Impulsive behaviors – You might engage in harmful behaviors when angry. You overdo it, drive recklessly, shoplift, engage in risky sex, spend money you can’t afford, or binge eat. These risky behaviors may help you feel better in the moment, but these activities hurt you and the people around you in the long term.
Self-harm behavior – Such behavior includes making suicidal gestures or threats, thinking about suicide, or even carrying out a suicide attempt. Self-harm includes the rest of the efforts to hurt yourself without intent. Self-harm includes cutting and burning.
Explosive anger – You might struggle with intense anger and a short temper if you have BPD. You could have trouble getting consumed by rage, throwing things, or controlling you. It’s important to note that this anger isn’t constantly directed outwards. You may spend a lot of time being angry at yourself.
Emotional swings – Unstable moods and emotions are typical with BPD. One moment, you might feel happy, and sad in the next. Small things which people brush off send you into a psychological tailspin. These mood swings are extreme, but they tend to pass quickly (unlike the emotional swings of depression or bipolar disorder), usually lasting just a few minutes or hours.
Chronic feelings of emptiness – People with BPD often talk about feeling empty, as if there’s a hole or a void inside them.

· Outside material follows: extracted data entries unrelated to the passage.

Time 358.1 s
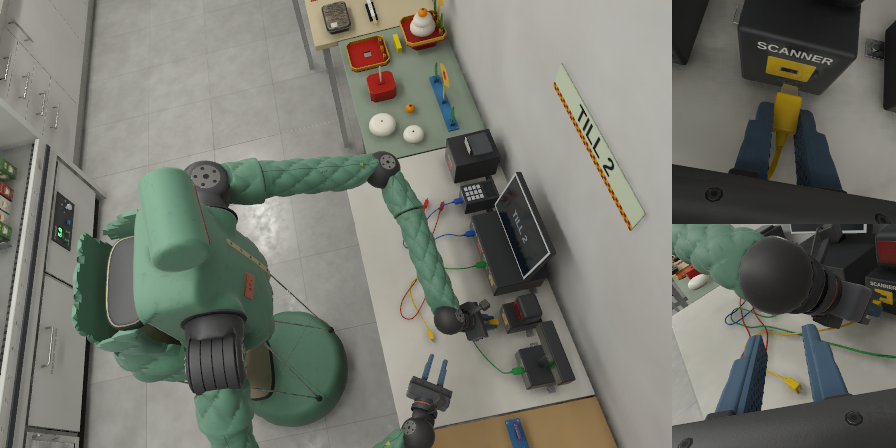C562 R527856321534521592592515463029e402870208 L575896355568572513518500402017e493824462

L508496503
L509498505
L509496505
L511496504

At the most, you may feel like you’re nothing or nobody so you try to fill the gap with things like food, drugs, or sex.
Questionable or out of touch with reality – Individuals with BPD often struggle with paranoia or suspicious thoughts about other people’s motives. You might lose touch with real experience, when under stress. You may feel spaced out, foggy, or as if you’re outside your own body.
Borderline Personality Disorder Treatment
Treatment of BPD has improved in recent years. Both individual and group psychotherapy have proven to be at least partially effective for most people with the disease. In the last fifteen decades, a new form of treatment referred to as Dialectical Behavior Therapy (DBT) has been developed specifically for the treatment of borderline personality disorder; it’s a technique that appears to be promising in studies. Medication treatment is prescribed based on the symptoms the individual presents. Mood stabilizers and antidepressants help as well. If a person with BPD experiences thought distortions, medications may be administered.

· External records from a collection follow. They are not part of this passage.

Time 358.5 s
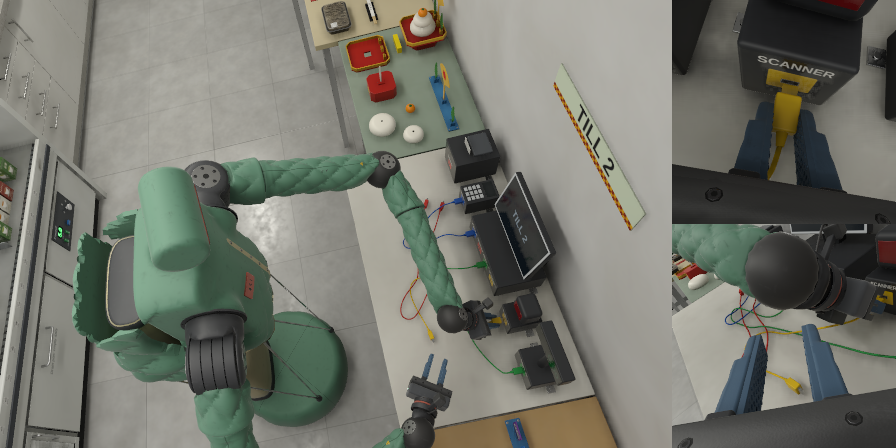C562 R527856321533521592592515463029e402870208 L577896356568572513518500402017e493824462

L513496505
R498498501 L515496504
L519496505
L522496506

Psychotherapy is the ideal treatment for BPD; there are two major kinds of psychotherapy treatments in relation to the disorder:
Dialectical behavior therapy (DBT): DBT was designed specifically to treat the disease. Normally conducted through team, individual and phone counseling, DBT uses a skills-based approach to teach you to tolerate distress, help you regulate your emotions, and improve relationships.

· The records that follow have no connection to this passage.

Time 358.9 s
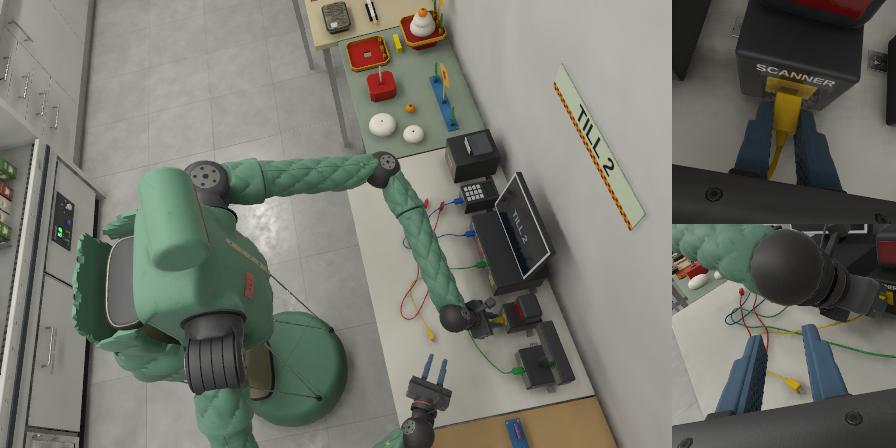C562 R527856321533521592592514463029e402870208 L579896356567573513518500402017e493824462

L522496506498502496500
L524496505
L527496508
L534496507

Transference-focused psychotherapy (TFP): TFP centers on the relationship between you and your therapist, helping you understand the emotions and difficulties inevitably arising in the connection. You can apply what you have learned in different relationships.
Qualifying Borderline Personality Disorder Benefits
To qualify for disability benefits through Social Security, including Social Security Disability Income (SSDI) and/or Supplemental Security Income (SSI), you need to show that you are unable to work because of your impairment. You can convince Social Security in one of two ways:
Inability to work – You must provide evidence that you’re not able to do any work. Social Security will consider your physical and psychological abilities and impairments using its Residual Functional Capacity (RFC) form and will look at your age, job experience, and work history in considering your ability to work.
Meeting the disability listing – To meet with the listing, you must show that you have all the criteria noted in the Social Security blue book.